For decades I only travelled in post-Communist Europe and I still find it rather depressing to go to Western Europe. All that shininess and affluence make my heart sink. Now I travel around Western Europe because it has the best monuments and to exotic places like Iraq and Mozambique, because I wanted to see the world, but I realise it is only Eastern Europe and the especially the former USSR that I really love - where people are human and normal. 

I loved Uzbekistan, as I expected to. Colin Thubron says he is in love with the whole of Asia but for some reason I am not.

China, Vietnam and Laos which still are Communist and Cambodia, which was Communist, do not greatly interest me. I wonder why not.

Is it because Uzbekistan was ruled by Russians and is therefore less Asian? No, because Indochina was ruled by the French. 

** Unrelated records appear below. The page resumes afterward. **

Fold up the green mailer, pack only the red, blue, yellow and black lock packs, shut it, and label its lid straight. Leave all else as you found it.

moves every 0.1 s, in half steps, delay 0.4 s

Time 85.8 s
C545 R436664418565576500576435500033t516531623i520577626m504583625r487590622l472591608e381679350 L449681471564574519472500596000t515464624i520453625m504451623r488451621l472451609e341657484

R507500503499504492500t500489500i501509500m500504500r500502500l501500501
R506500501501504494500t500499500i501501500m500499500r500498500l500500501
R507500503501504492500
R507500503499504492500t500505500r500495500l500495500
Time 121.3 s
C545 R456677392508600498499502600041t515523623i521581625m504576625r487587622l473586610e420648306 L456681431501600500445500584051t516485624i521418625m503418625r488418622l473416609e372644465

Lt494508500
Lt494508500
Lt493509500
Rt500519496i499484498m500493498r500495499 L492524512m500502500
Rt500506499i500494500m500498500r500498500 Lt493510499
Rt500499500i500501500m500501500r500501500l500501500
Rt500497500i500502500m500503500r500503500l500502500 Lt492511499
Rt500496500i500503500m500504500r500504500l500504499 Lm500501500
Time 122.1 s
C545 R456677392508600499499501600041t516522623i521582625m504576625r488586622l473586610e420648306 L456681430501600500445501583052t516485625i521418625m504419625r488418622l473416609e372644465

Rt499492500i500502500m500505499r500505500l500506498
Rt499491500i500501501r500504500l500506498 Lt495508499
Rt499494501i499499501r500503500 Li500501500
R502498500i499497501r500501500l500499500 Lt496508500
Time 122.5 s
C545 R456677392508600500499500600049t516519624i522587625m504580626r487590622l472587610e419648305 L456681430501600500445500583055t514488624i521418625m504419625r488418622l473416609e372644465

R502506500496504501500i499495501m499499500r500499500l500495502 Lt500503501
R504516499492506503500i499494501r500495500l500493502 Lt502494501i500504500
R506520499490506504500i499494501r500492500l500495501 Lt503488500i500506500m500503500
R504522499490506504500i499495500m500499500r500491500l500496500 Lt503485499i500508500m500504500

A lot of it is to do with the attraction of the Muslim world. I am a proud orientalist who thought Edward Said's critique of orientalism vapid and uninteresting. I found Pakistan more appealing than India.

The attraction of the Mohametan world and the former Soviet bloc. Former Soviet Central Asia is where the two circles overlap and it has the poetry of inaccessibility and obscurity.

"At the moment you see we have no feeling about ourselves as a nation. History is the key and the Soviets took ours away. We were sold a mass of Bolshevik stories and nothing of our own." An Uzbek talking to Colin Thubron in 1992. 


I detect faint echoes of this in present day Western Europe.